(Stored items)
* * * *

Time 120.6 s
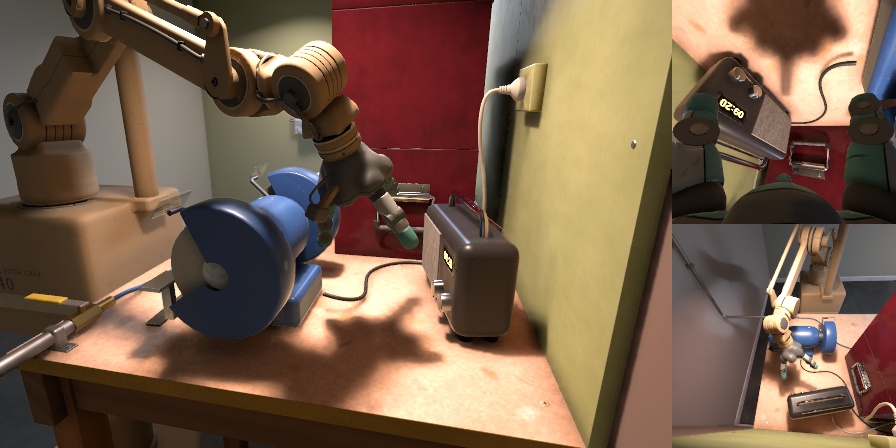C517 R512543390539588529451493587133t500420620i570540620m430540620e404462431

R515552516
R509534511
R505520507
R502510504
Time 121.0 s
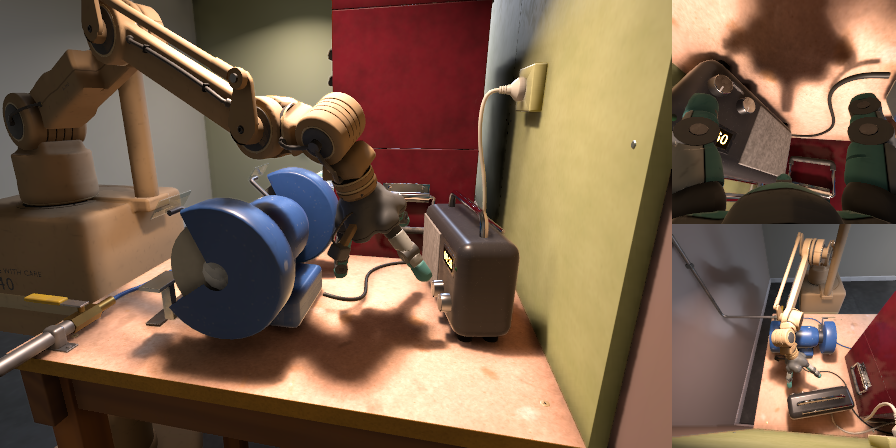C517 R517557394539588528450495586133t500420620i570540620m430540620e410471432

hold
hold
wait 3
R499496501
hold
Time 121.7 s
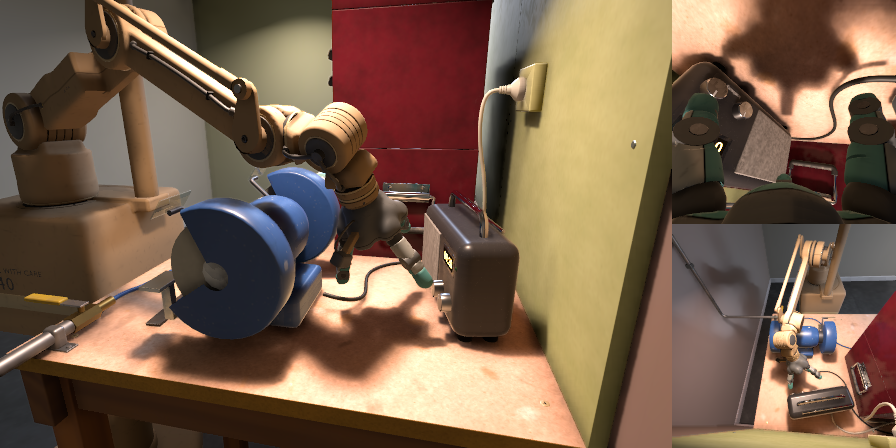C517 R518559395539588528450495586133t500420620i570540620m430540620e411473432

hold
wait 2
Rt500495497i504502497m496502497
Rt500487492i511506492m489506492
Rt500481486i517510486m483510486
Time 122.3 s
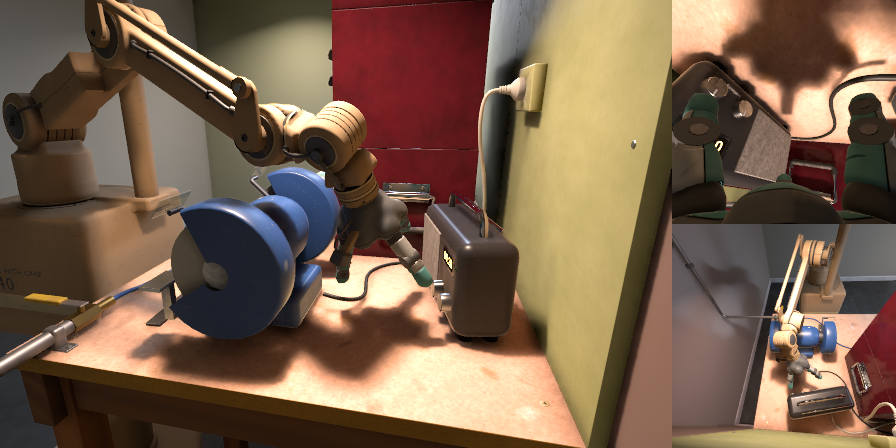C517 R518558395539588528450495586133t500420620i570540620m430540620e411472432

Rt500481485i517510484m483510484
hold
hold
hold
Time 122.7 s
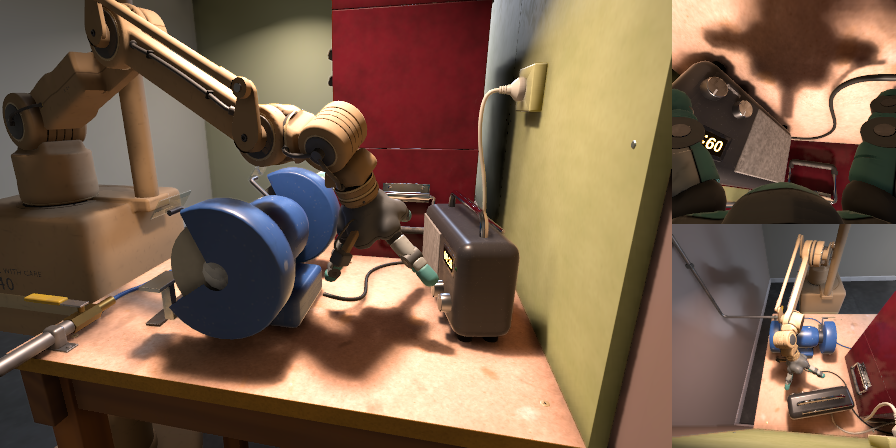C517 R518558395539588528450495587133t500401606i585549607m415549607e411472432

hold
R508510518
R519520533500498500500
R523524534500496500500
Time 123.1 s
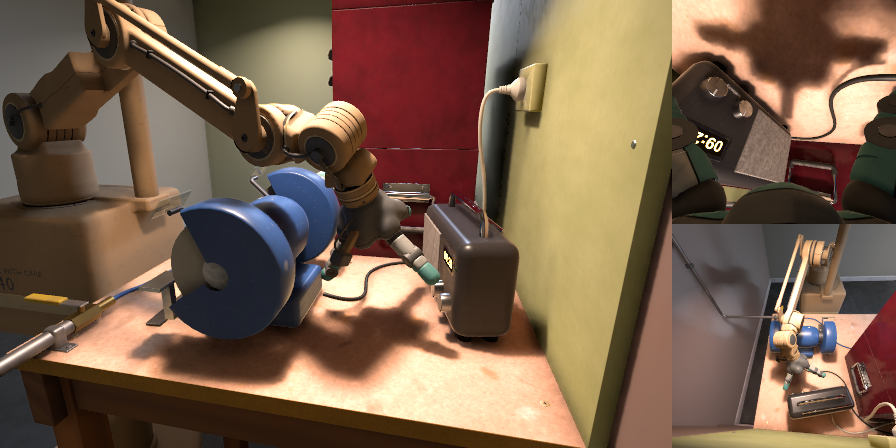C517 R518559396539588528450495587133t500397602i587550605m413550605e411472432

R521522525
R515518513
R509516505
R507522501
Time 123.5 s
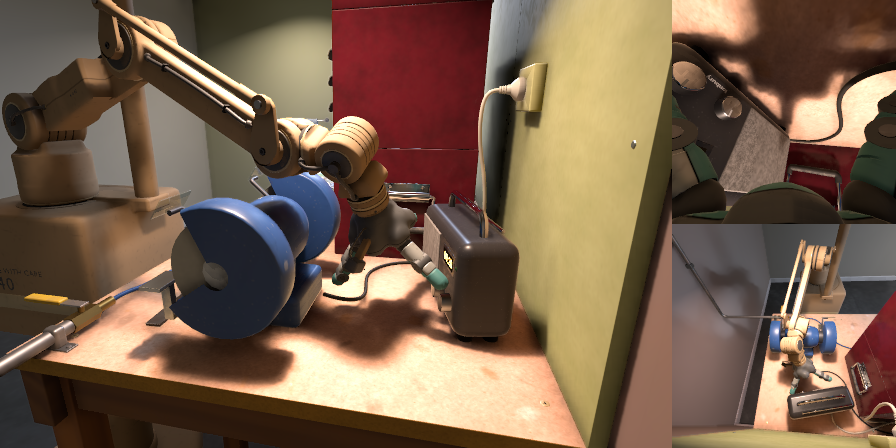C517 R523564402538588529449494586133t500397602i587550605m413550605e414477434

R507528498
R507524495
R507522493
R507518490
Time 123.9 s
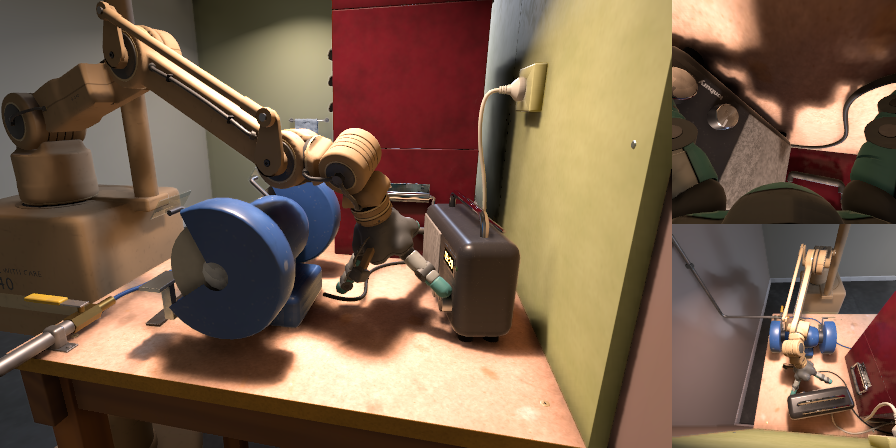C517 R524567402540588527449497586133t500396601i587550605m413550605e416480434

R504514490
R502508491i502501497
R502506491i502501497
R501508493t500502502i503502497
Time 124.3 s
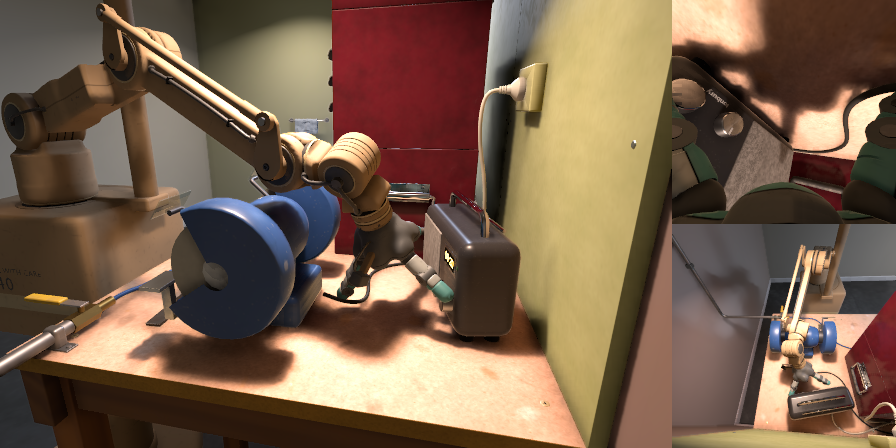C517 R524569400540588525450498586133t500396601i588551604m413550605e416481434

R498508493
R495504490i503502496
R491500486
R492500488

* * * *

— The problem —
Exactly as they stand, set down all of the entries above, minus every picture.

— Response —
Time 120.6 s
C517 R512543390539588529451493587133t500420620i570540620m430540620e404462431

R515552516
R509534511
R505520507
R502510504
Time 121.0 s
C517 R517557394539588528450495586133t500420620i570540620m430540620e410471432

hold
hold
wait 3
R499496501
hold
Time 121.7 s
C517 R518559395539588528450495586133t500420620i570540620m430540620e411473432

hold
wait 2
Rt500495497i504502497m496502497
Rt500487492i511506492m489506492
Rt500481486i517510486m483510486
Time 122.3 s
C517 R518558395539588528450495586133t500420620i570540620m430540620e411472432

Rt500481485i517510484m483510484
hold
hold
hold
Time 122.7 s
C517 R518558395539588528450495587133t500401606i585549607m415549607e411472432

hold
R508510518
R519520533500498500500
R523524534500496500500
Time 123.1 s
C517 R518559396539588528450495587133t500397602i587550605m413550605e411472432

R521522525
R515518513
R509516505
R507522501
Time 123.5 s
C517 R523564402538588529449494586133t500397602i587550605m413550605e414477434

R507528498
R507524495
R507522493
R507518490
Time 123.9 s
C517 R524567402540588527449497586133t500396601i587550605m413550605e416480434

R504514490
R502508491i502501497
R502506491i502501497
R501508493t500502502i503502497
Time 124.3 s
C517 R524569400540588525450498586133t500396601i588551604m413550605e416481434

R498508493
R495504490i503502496
R491500486
R492500488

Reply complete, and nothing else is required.